Tuesday, January 25, 2011

If my cats could talk they'd be asking me where I put the cheetos.

After asking for suggestions from anyone who happened to see my status on Facebook, our family decided on a state of the union menu for this evening.  Could have been Kenyan.  Could have been Hawaiian.  We wimped out with Chicago style pizza and oreos.

Hey, it's what my kids would eat.  Kenyans eat goats people.  I'm sure goats are delicious animals but I didn't have time to procure and butcher a goat.  I did not have time to pound out any poi.  I did have time to procure and butcher a couple frozen pizzas and clumsily open a bag of oreos.

Oh, I'm so American, ain't I?  If it doesn't come brightly packaged and frozen, or passed from a pimply teenager in a drive thru line, I ain't eating it.  Goat?  Supersize me.

I thought the state of the union went rather well.  Everyone in the place seemed on their best behavior.  No one fidgeted, farted, whined, spoke out of turn, cried for their mommies or got put in time out.

Ever notice that McCain has dainty fingers?  If he had given the rebuttal I may have just focused on his dainty fingers and not the words coming out of his mouth.

Not that it matters to anyone, but I'd like to write about the state of the absent minded.

My Roku quit allowing us to connect it to the internet and finding a fix for this is driving me bonkers.  It has something to do with my wireless router which means that performing my usual computer voodoo is not working.

The new vacuum cleaner is working better than expected.  So well in fact that when I was using it to dust I accidentally sucked up my hair.  Both hair and vacuum are fine.
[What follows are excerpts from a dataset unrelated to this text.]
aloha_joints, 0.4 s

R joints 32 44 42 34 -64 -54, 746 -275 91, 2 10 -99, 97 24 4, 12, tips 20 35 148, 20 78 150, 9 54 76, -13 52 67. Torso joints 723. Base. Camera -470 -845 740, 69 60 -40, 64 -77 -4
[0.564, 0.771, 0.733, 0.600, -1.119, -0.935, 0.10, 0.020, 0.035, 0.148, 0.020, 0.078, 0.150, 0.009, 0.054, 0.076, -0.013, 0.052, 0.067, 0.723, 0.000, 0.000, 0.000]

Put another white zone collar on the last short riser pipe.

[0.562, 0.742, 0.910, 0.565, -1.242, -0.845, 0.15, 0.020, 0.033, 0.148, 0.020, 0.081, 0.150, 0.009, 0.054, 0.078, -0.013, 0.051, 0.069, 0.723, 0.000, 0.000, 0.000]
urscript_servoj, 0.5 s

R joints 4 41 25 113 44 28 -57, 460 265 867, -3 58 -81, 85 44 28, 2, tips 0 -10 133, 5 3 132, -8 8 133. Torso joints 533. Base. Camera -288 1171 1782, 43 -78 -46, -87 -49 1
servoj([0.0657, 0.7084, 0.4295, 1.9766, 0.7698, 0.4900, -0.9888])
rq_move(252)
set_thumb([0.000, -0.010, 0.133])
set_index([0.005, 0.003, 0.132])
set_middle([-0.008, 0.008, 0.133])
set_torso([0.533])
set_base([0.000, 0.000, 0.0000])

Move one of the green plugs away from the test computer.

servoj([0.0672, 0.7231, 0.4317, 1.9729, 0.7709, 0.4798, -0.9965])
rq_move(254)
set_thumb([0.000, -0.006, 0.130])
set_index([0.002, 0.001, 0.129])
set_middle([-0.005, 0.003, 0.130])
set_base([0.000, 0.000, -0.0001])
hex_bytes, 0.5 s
I made the mistake of purchasing only one catnip filled cat toy and I have three cats.  This necessitated an emergency catnip run for two more toys and now my feline herd is stumbling about glassy eyed.  My old dumb gay cat Booger made love to his toy most thoroughly.  It was a bit embarrassing for everyone.
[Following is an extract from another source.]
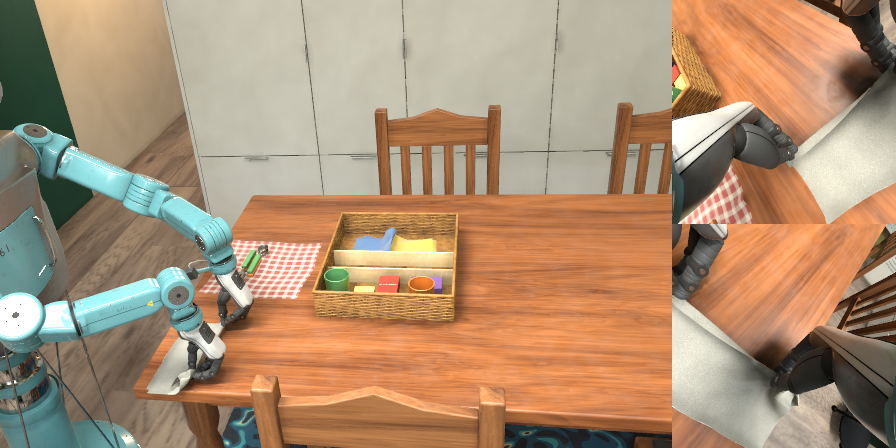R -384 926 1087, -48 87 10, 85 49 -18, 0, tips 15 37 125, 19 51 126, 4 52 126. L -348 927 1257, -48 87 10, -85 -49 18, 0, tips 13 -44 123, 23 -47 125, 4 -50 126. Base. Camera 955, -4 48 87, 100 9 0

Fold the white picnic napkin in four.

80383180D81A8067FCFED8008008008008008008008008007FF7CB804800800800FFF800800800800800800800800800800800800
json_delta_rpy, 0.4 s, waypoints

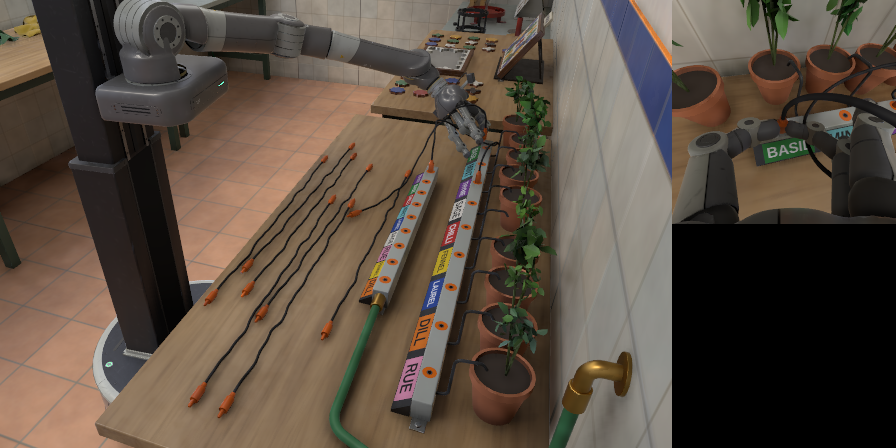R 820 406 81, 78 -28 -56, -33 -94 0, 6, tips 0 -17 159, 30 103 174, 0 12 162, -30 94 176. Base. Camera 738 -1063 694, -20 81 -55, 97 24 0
My grocery store bakery has been selling whoopie pies for 99 cents each.  A dollar's worth of sin is still a sin.  I'm licking sin off my fingers.

Ten best picture nominations and none of them was Tron?  WTF?
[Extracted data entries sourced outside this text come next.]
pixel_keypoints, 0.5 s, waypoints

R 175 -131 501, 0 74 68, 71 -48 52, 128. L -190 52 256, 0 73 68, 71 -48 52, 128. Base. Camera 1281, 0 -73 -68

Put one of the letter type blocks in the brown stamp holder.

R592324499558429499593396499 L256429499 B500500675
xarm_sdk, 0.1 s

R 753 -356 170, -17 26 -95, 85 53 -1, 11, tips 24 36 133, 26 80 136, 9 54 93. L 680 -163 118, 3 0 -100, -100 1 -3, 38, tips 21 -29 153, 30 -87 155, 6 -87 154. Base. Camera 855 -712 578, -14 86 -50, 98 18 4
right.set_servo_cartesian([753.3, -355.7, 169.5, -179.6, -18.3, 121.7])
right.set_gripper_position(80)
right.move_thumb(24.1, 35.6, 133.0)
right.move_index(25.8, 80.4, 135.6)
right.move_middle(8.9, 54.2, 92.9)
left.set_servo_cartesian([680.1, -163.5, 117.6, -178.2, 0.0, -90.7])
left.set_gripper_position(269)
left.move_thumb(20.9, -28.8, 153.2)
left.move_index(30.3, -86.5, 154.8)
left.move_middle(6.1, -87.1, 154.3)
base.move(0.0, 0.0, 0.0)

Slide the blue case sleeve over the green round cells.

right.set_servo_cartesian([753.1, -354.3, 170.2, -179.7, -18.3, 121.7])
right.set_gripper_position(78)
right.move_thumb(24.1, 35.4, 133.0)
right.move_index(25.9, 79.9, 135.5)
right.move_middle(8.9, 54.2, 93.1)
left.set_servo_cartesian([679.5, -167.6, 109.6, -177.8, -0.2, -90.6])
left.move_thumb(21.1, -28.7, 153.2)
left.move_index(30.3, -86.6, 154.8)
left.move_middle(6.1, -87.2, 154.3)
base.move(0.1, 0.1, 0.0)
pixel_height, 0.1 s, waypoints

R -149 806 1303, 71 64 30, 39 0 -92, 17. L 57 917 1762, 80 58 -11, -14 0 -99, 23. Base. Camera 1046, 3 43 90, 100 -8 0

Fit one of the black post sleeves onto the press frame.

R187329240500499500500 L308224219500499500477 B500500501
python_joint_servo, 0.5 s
I did our taxes today.  It was a pleasant experience.

That's all I got.  The state of absent minded must be strong because if it were weak I would be as glassy eyed as my cats after all this food and politics.  At least I didn't attempt to make thorough love to any screenshots of John Boehner.

Yeah, I said Boehner, heh heh heh heh.


  1. I made brownie covered oreos (recipe at http://picky-palate.com/2010/12/06/brownie-covered-oreos/) yesterday. Someone told me they were so rich that she could only eat one. I could eat many more than one. Thought you might be interested (I didn't bother with the drizzle on top).

  2. If your cats could talk, I think you would have a lot more money.